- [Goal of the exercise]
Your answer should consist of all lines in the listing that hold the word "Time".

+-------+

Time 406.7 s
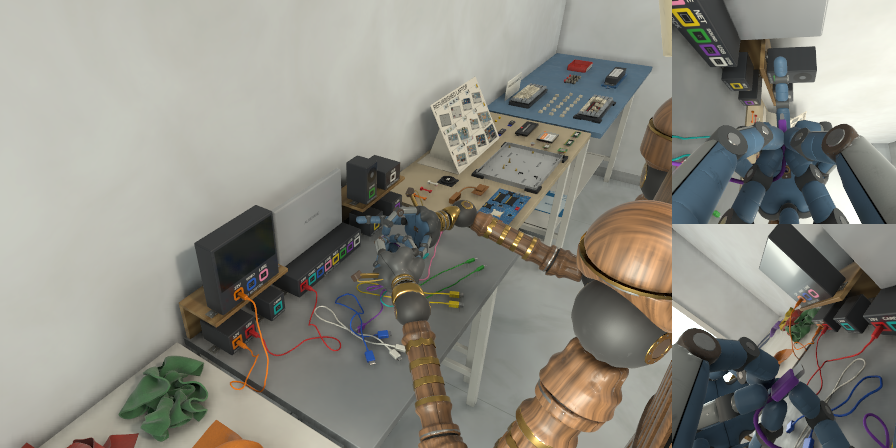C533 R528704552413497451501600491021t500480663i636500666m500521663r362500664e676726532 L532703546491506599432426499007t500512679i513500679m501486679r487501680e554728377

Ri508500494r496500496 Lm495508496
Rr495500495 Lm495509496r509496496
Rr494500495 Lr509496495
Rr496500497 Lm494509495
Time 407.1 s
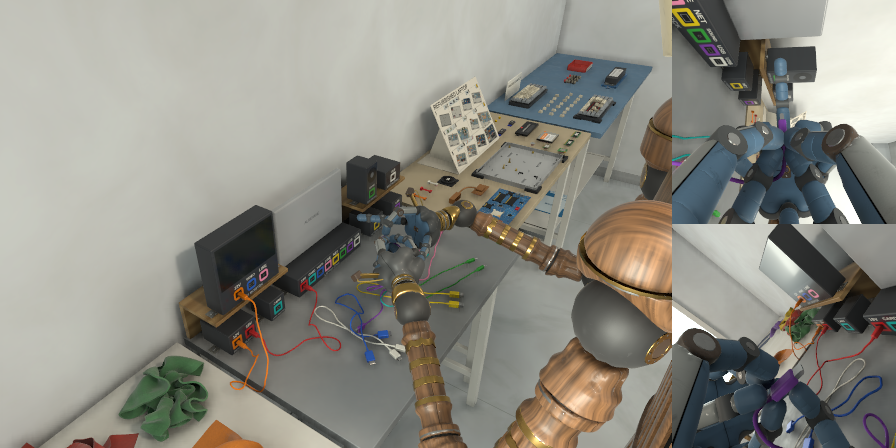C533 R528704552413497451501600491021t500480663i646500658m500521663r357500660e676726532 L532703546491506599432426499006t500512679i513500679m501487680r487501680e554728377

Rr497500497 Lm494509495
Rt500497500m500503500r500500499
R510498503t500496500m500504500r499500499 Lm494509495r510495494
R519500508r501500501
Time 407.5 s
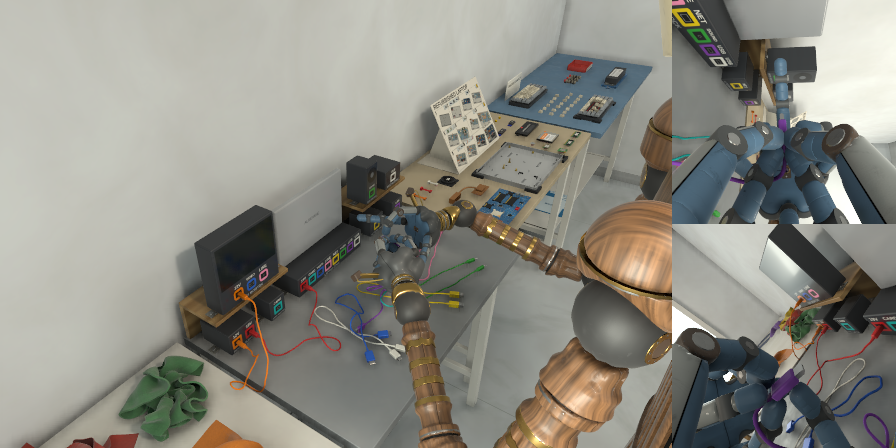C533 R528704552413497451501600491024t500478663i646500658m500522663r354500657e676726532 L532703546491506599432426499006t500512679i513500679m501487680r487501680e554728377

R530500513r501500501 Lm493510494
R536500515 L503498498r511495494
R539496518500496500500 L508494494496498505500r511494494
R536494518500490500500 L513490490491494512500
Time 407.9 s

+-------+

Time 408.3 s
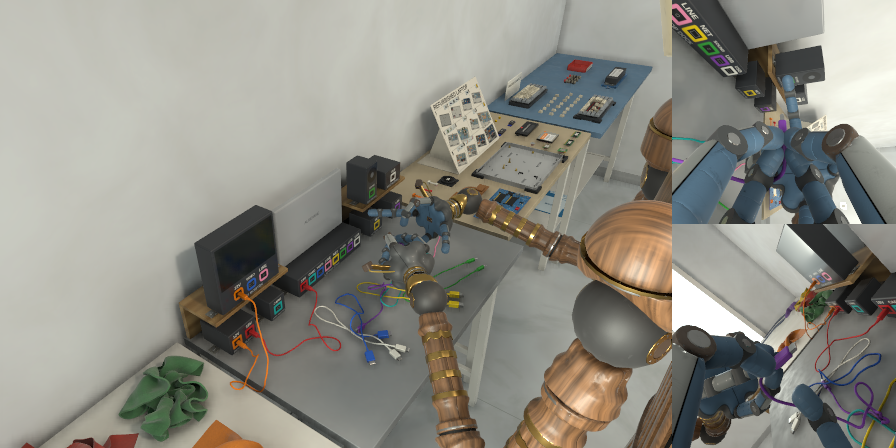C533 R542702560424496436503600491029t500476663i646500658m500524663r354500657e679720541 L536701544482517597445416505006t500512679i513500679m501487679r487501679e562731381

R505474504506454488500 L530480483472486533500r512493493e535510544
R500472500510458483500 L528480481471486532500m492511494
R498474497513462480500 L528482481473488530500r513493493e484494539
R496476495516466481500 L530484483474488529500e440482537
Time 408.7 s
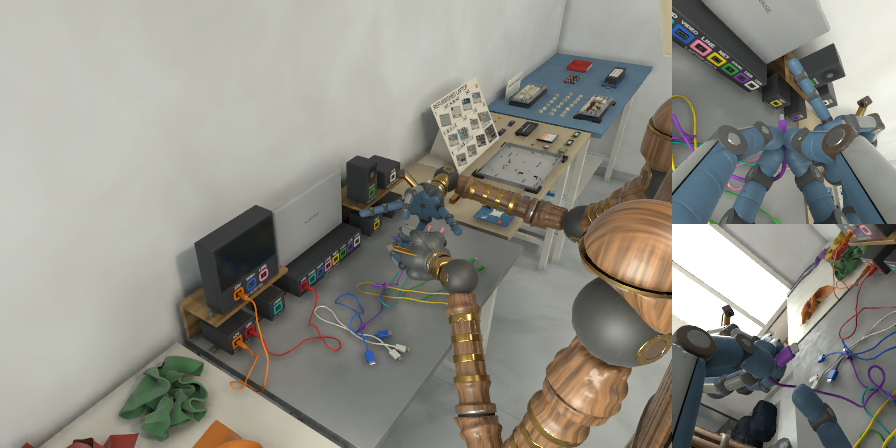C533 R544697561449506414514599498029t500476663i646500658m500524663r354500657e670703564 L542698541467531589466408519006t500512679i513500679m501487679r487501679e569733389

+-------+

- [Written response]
Time 406.7 s
Time 407.1 s
Time 407.5 s
Time 407.9 s
Time 408.3 s
Time 408.7 s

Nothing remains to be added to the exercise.